Inhaled CBD shrinks the size of the highly aggressive, lethal brain tumor glioblastoma in an animal model by reducing the essential support of its microenvironment, researchers report.
“We saw a significant reduction in the size of the tumor and its microenvironment was different,” Dr. Babak Baban, immunologist and associate dean for research at the Dental College of Georgia at Augusta University says, after only seven days of treatment.
Researchers at DCG and the Medical College of Georgia say that the inhaler approach not only helped ensure the compound found in cannabis reached the brain, but that the method of delivery could, much like asthma inhalers, eventually be easily used by patients.
It was the first study to use CBD in an animal model of glioblastoma, they report in the journal Cannabis and Cannabinoid Research.
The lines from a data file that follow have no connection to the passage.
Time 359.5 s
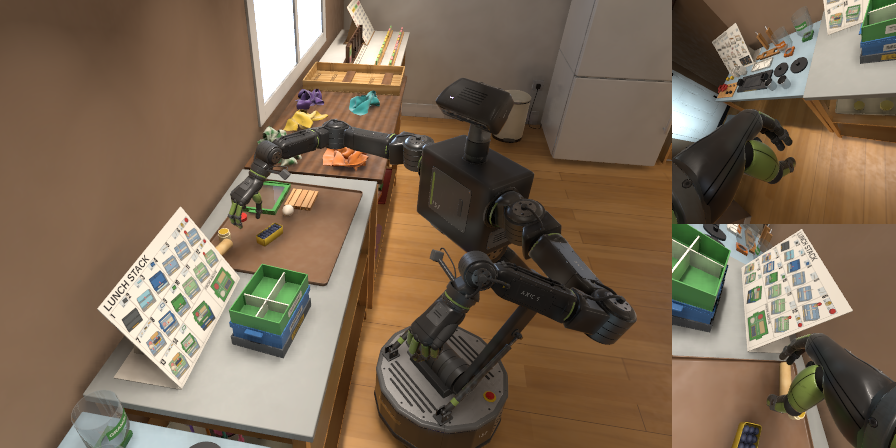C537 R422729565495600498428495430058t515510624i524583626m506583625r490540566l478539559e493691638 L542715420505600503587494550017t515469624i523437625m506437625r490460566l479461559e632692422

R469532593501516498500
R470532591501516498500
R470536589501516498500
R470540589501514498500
Using modified glioblastoma cells from humans, they created what is called an orthotopic glioblastoma model, to provide the most realistic model they could for this most common and lethal malignant brain tumor. By day eight the aggressive tumor was established in the brain of the mice, and at day 9 they started giving daily doses of inhaled CBD or a placebo that continued for seven days. They then looked again at an image of the tumor and directly at the tumor tissue.
While the approach is likely easily applicable to humans, at this juncture they are looking primarily at the biological response of the tumor to CBD, says Dr. Martin Rutkowski, MCG neurosurgeon whose expertise includes operating on these patients who tend to present after a seizure or sudden loss of consciousness, or with slower onset of neurological deficits like a weak arm, vision or cognitive problems.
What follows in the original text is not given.